Here's another approach. To keep the notation simple, let $a=2k-1$ and $b=1-k$, so that your recurrence is $p_n=ap_{n-1}+b$. Using the recurrence repeatedly, we 'unwind' it:

$\begin{align*} p_n&=ap_{n-1}+b\\ &=a(ap_{n-2}+b)+b\\ &=a^2p_{n-2}+ab+b\\ &=a^2(ap_{n-3}+b)+ab+b\\ &=a^3p_{n-3}+a^2b+ab+b\;. \end{align*}$

At this point it's not hard to see that after $k$ applications of the recurrence we'll have

$p_n=a^kp_{n-k}+a^{k-1}b+a^{k-2}b+\ldots+ab+b=a^kp_{n-k}+b\sum_{i=0}^{k-1}a^i\;.\tag{1}$

If you set $k=n-1$, this becomes

$\begin{align*} p_n&=a^{n-1}p_1+b\sum_{i=0}^{n-2}a^i\\ &=a^{n-1}p+b\left(\frac{1-a^{n-1}}{1-a}\right)\\ &=p(2k-1)^{n-1}+(1-k)\left(\frac{1-(2k-1)^{n-1}}{1-(2k-1)}\right)\\ &=p(2k-1)^{n-1}+(1-k)\left(\frac{1-(2k-1)^{n-1}}{2(1-k)}\right)\\ &=\left(p-\frac12\right)(2k-1)^{n-1}+\frac12\;. \end{align*}$

Properly speaking you should then prove this by induction on $n$, since $(1)$ wasn't rigorously verified.

3

If you reorganise your equation, you get:

$p_n=(2k-1)p_{n-1}+(1-k)$

One way of solving this is to solve the homogeneous equation $p_n=(2k-1)p_{n-1}$ to obtain $\lambda=(2k-1)$ in your standard solution, and then look for a particular solution with $p_n=constant$ to give a general solution in the form you have suggested - the particular solution can be added to any multiple of the general solution of the homogeneous equation (linearity).

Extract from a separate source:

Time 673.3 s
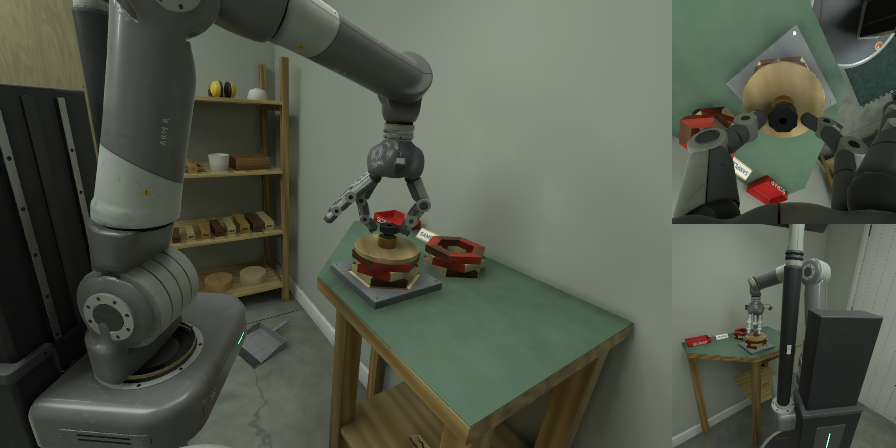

An alternative way is to turn the whole equation into a homogeneous equation by setting $p_n = q_n+a$. This gives:

$q_n+a=(2k-1)(q_{n-1}+a)+(1-k)$ or:

$q_n=(2k-1)q_{n-1}+(2k-1)a+(1-k)-a =(2k-1)q_{n-1}+(k-1)(2a-1)$

And if we set $a=\frac 1 2$ we get the simplified equation:

$q_n=(2k-1)q_{n-1}$

Giving $q_n=(2k-1)^{n-1}q_1$

And we get the solution for $p_n$ by substituting back.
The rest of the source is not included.